離婚後に浮気が発覚した

離婚をするにあたっては、慰謝料をはじめとするさまざまな条件をあらかじめ決めます。

離婚は、相手方と何度も話し合いを重ね、苦労して成立させますが、成立前には分からなかった事実が後になって明るみに出ることがあります。

そうした場合でも、離婚後の浮気に対しても慰謝料は請求可能です。実際に離婚成立後に元配偶者の浮気が発覚し、慰謝料を請求するケースは少なくないようです。

離婚後に発覚したとしても、離婚によって、不法行為ではなくなるわけではありませんからね。

ただし、浮気の慰謝料請求の時効は、浮気を知ってから原則3年しかありません。もし浮気が発覚して、精神的なダメージをうけてしまったら、すみやかに弁護士に相談するなどの行動を起こしましょう!

離婚後に浮気が発覚した場合に慰謝料請求できるケース

前述した通り、離婚後に浮気が発覚した場合でも、元配偶者や浮気相手に対して慰謝料を請求することができます。

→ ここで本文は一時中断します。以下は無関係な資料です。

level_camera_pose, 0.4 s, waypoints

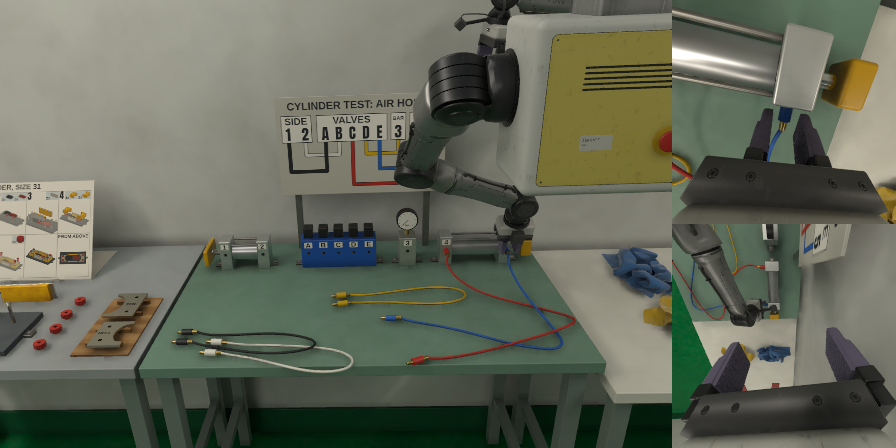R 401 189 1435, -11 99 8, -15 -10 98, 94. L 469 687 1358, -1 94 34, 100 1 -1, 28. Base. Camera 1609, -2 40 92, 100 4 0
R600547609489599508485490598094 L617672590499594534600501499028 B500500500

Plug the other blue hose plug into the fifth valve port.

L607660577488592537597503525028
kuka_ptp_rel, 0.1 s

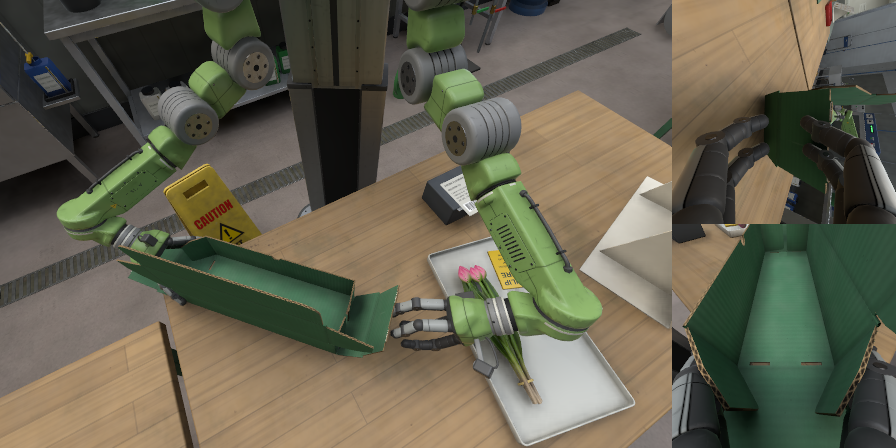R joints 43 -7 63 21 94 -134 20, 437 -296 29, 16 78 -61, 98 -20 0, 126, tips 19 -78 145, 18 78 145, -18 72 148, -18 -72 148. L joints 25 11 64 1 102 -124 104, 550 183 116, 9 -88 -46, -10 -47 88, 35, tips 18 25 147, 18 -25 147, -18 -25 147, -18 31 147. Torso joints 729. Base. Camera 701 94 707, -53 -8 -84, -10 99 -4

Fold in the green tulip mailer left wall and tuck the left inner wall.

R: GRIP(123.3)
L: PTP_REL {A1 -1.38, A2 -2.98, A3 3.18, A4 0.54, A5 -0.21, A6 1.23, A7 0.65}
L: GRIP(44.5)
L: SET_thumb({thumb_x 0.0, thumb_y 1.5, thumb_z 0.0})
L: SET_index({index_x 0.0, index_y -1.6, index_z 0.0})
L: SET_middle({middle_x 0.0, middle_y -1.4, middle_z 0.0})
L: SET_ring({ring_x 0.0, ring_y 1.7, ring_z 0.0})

「離婚してしまった後だからもう遅いのでは」と、諦めてしまう必要はありません。
慰謝料請求は、精神的苦痛を与えられた側が主張できる当然の権利です。

ただ、請求にあたって実際に必ず慰謝料請求できるわけではないので注意しましょう。

離婚した後に請求するためには以下のような条件を満たしている必要があります。

時効が成立していない
請求に足る証拠が揃っている
浮気が原因で夫婦生活が破綻している
「慰謝料を請求しない」という公正証書を作成していない

それぞれの条件をもっと詳しく説明していきます。

婚姻中の浮気による慰謝料請求の時効は3年ですが、離婚後の不貞行為においてもこれは同様です。

もし、時効成立まで間近なのであれば、裁判所に催告すれば時効を停止させることも可能です。または、6ヶ月間という期限付きではありますが、内容証明郵便で催告を行えます。

そして、時効が成立した後でも、慰謝料請求できる場合もあります。
それは、時効成立後に、元配偶者が慰謝料を支払う意思を伝えていた場合、または少額でも慰謝料を支払っていた場合です。
この場合、債務の承認が成立していると判断し、元配偶者が慰謝料を認めたということになるので、時効は成立しません。

さらに「不倫を全く知らなかった」「相手を特定できなかった」ような場合にも時効が定められています。

不倫の事実を全く知らなかった場合の時効は、不倫関係が始まった時から数えて20年になります。

そして、婚姻関係が続いている状態なら、慰謝料の請求に時効などありません。

請求に足る証拠が揃っているかどうかというところも重要です。

不貞行為で慰謝料を請求する場合は、婚姻している間に肉体関係を持っていたと裏付ける証拠が重要になってきます。

具体的には、不貞行為やその擬似行為、裸体の写った写真、ラブホテルや自宅に出入りしている様子が分かる写真、GPSの記録やラブホテルの利用が記載されたクレジットカードの利用明細などですね。

ちなみに元配偶者または不倫相手が事実を素直に認めている場合は、上記のような証拠がなくても請求可能です。

ただ、浮気の場合は相手も証拠を隠そうとするので、なかなか尻尾を出さず苦労しているうちに、時効を迎えるケースも珍しくないでしょう。

離婚して別居してしまっていると、相手の携帯も探ることは難しく、離婚後に慰謝料を請求するのは、離婚時に請求するよりもハードルが高くなるでしょう。

そんなときに頼りになるのが、不倫や浮気の調査を得意としている探偵事務所ですね。
尾行や張り込みなどの調査にくわえ、証拠などをまとめた調査報告書を作成してくれるので、裁判になった場合でも有利になります。

確実に慰謝料を受け取るためにも、探偵へ依頼することは、選択肢の一つとして検討しておきたいところでしょう。

また、浮気が原因で夫婦関係が破綻したことが重要になり、これによって、請求できる慰謝料の金額も変わります。

不倫関係の前から夫婦関係が破綻していた場合は、権利の侵害にあたらない可能性が高く、請求できない可能性があります。

その場合は、慰謝料が減額されてしまうでしょう。しかし、ほかの理由で離婚したとしても、浮気が大元の理由なら、その分の慰謝料が請求できます。

最後に、「慰謝料を請求しない」という公正証書を作成していなければ、慰謝料請求が可能です。

離婚時に交わした合意書や公正証書に「これ以上は請求しない」などの文面がないか確認してください。

そういった文言が残っていると、請求が困難になります。